Result of frostbite after two days and nights of exposure. After battle of Mukden. (Major Lynch.)
The subject of injuries to the heart will be dealt with in the chapter devoted to the surgery of that organ. Not every perforation of the heart substance is fatal, and there are enough successful cases on record of radical intervention by resection of the thoracic wall, and of exposure of the pericardium, even of the heart itself, to justify this method of attack in any case which will permit of it. Not the least of the dangers pertaining to heart injuries is the impediment to heart action caused by a collection of blood in the pericardial sac. Should anything further be called for it would be warrantable at any time to explore this sac and withdraw fluid through the aspirating needle, through a trocar, or even by incision and drainage.
In the abdomen all conceivable forms of injury may be met with, from contusions produced possibly by a spent cannon ball, to lacerations from fragments of a bursting shell and multiple perforations produced by one or more bullets. A first requisite in all such injuries is immediate antiseptic occlusion. This will not prevent such prompt and further study of the case as may indicate suitable treatment. When shock is extreme, indicating the possible result of contusions or laceration, or when perforation of the stomach, intestines, or bladder is probable, laparotomy should be performed at once. According to De Nancrède the order of probable frequency of these injuries of the abdomen is small intestine, large intestine, liver, stomach, kidney, spleen, and pancreas. Multiple lesions are also common. The immediate dangers are those from shock and hemorrhage, to be supplemented later by imminent danger of septic peritonitis.
Fig. 59
Scene in operating room in Second Field Hospital of Fifth Division of Japanese Army, at Mukden Railway Station. (Major Lynch.)

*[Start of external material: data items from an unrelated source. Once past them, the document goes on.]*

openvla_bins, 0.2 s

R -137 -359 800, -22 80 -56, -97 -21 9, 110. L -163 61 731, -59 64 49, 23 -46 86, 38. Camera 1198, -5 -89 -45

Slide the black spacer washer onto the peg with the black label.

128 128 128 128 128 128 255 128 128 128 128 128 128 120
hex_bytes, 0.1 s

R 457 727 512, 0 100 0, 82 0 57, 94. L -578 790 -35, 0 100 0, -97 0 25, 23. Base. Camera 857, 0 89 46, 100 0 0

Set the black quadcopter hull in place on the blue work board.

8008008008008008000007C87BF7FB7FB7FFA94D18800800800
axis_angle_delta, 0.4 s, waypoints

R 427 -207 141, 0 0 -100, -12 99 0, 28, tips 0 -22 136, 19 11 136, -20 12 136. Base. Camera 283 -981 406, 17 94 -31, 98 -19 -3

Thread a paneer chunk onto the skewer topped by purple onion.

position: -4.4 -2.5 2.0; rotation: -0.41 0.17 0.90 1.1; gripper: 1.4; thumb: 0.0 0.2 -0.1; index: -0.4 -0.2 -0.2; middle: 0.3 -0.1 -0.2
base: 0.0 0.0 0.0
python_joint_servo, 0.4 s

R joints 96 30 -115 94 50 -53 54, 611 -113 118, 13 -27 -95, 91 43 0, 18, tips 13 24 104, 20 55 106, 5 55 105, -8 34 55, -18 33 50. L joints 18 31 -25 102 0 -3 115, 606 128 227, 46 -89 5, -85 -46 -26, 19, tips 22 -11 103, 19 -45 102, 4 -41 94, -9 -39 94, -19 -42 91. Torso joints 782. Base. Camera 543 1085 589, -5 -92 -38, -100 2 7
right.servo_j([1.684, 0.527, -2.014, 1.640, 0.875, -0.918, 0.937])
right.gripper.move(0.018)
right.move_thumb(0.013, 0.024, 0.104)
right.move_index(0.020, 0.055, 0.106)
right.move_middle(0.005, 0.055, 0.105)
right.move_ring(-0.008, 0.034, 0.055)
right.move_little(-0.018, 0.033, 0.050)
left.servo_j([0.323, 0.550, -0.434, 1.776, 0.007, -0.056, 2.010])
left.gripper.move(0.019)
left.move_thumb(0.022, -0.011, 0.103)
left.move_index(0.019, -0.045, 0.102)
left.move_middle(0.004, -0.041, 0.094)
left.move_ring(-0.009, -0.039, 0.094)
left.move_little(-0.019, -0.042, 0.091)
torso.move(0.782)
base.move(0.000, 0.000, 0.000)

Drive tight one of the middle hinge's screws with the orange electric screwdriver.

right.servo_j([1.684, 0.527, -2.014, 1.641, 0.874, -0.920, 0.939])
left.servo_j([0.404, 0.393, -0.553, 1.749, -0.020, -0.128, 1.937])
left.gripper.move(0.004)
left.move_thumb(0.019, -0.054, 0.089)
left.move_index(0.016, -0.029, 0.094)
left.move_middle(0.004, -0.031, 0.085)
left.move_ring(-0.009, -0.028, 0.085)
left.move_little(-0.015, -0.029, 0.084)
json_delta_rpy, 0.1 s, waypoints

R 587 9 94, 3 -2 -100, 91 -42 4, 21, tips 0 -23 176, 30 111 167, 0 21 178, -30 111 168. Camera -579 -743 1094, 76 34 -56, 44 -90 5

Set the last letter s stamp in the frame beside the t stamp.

The modern small bullet causes few surface indications as to the amount of damage done within, as in the thorax. A careful consideration of the location of the wounds of entrance and exit will indicate the probability of perforation, especially of the hollow viscera. The appearance of blood, either in the mouth or from the rectum or urethra, the recognition of a rapidly accumulating amount of fluid, the presence of gas in the abdomen, are all significant indications of perforating injury. Several years ago Senn advised the insufflation of hydrogen gas into the colon, on the theory that its escape from the intestine into the abdominal cavity and thence out of one of the abdominal wounds, where it could be lighted as it passed through a small tube, would afford a certain and unmistakable test as to perforation of the bowel, and such is undoubtedly the case. Nevertheless, it is not one which is always easy or even possible of application, and no time should be wasted in waiting for a supply of hydrogen for this purpose.
The safest course and the most life-saving one is exploration when there is any doubt as to the nature of the injury. This means an operator possessed of good judgment, a suitable environment, rigid antiseptic precautions, and a small incision to begin with, with the finger as the best of all probes. The escape of bloody fluid, bloody urine, or fecal matter will immediately justify a much more extended incision through which complete orientation may be obtained. The first incision may be best made as an enlargement of the bullet wound, but any extensive operation within the abdominal cavity can be made through a sufficiently long median incision. Only in this way can the source of hemorrhage be ascertained. Thus the intestines may be systematically gone over inch by inch. When perforations are found they may be either dealt with as they appear—each opening being closed transversely—or the entire intestinal canal may be exposed. Contused spots will eventually slough, and should be treated as if they were perforations. Injuries, therefore, of short portions of the intestines might justify the removal of several inches. Instead of making multiple resections, it would be better to remove en masse the involved portion of the bowel, and then make lateral anastomosis or an end-to-end suture. Perforations of the mesentery as well as tears in the omentum should be carefully closed. Everything which is not vitally necessary and which has been injured should be removed. The posterior surface of the stomach, the lesser cavity of the omentum, the region of the gall-bladder and pancreas, the kidneys and ureters, and the bladder should be examined, in order that injury may be detected. After operations of this kind the abdominal cavity may be flushed with sterile salt solution; while the question of drainage should be decided upon the individual merits and indications of each case, as it is safer to drain the contaminated peritoneal cavity than to rely upon mere cleansing and drying.
If the spleen or kidney be injured, it is safer to make a primary removal of them; if they are not removed, posterior drainage should be made.
In uncertain cases of abdominal wounds the back as well as the abdomen should be scrubbed in order that if posterior drainage be necessary it can be made without delay.